Natural gas impact fee numbers show unique effectiveness

The argument for a natural gas severance tax in Pennsylvania usually starts with fingers pointed toward other big energy producing states and their drilling taxes.

Well, the state Public Utility Commission last week announced that nearly $210 million is being distributed in impact fees this year based on production of natural gas in 2017.

Of that total, $52 million is going to northeastern counties in the state.

Lycoming County is receiving $3.7 million and its municipalities $5.8 million.

The money is going for local bridge, road, water, sewer and other infrastructure improvements, community parks, first responders, soil and water conservation, and environmental and housing initiatives.

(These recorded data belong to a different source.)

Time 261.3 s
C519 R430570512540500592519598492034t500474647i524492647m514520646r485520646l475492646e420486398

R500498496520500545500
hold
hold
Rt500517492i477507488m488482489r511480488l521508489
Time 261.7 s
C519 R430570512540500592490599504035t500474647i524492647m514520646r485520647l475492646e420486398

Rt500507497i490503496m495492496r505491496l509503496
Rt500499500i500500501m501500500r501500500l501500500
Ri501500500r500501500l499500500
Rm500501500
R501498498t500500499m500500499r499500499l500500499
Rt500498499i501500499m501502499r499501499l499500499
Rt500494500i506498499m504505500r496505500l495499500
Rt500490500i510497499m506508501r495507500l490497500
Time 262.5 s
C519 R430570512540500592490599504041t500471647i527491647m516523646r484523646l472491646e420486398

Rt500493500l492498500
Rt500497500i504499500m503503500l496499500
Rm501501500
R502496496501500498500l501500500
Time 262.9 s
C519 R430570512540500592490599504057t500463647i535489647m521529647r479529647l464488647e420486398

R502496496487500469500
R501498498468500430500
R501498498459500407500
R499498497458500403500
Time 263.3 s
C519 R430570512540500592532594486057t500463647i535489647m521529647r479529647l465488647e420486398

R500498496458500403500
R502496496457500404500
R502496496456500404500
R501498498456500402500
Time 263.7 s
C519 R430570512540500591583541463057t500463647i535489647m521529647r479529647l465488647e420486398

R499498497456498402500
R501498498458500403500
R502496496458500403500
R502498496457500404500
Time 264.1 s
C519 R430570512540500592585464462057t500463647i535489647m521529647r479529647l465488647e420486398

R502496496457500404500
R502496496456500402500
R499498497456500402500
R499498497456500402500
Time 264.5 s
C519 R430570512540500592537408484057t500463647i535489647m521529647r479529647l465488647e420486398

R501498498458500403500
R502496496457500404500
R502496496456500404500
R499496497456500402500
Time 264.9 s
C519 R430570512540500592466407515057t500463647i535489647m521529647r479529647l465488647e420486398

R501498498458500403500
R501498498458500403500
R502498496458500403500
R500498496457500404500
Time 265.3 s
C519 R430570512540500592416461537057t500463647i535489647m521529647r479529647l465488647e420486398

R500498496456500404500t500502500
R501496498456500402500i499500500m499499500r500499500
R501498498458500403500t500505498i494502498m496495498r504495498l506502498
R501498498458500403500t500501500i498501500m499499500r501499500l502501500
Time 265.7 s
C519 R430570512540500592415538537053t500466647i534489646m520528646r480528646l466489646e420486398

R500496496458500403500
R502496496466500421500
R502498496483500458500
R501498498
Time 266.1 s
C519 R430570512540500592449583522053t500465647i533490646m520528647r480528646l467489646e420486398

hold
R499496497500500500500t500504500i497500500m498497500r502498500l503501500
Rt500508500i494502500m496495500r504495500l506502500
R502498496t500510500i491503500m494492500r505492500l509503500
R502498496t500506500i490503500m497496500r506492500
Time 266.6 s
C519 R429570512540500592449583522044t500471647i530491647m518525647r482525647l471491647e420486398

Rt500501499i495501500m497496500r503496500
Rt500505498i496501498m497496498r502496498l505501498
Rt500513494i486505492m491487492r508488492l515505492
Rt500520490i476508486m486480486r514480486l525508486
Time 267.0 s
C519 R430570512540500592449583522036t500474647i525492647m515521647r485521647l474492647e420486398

What you won’t hear from the gas severance tax pushers is that Pennsylvania’s drilling tax revenue for 2017 is more than the drilling tax collected by the states of West Virginia, Ohio, Arkansas and Colorado combined.

And these states produce more natural gas than Pennsylvania.

The $210 million being distributed is a $36 million increase – 21 percent – over last year’s impact fee total. It brings to $1.5 billion the new revenue total to local communities and their governments since the impact fee was instituted in 2012.

A portion of the impact fee from natural gas companies also goes to state government environmental programs of the Department of Environmental Protection, county conservation districts and Pennsylvania’s Growing Greener program.

It’s fine that the state revisit each year the need for a natural gas severance tax. But the numbers show that the impact fee has been a more effective generator of revenue than the taxes imposed in other states, and the money is being sent where it should be – to the places that need it for infrastructure impacted by the industry.

It feels to us like the real objection from some to the existing tax revenue coming from the industry rests with it going to local communities rather than the General Fund of the state budget.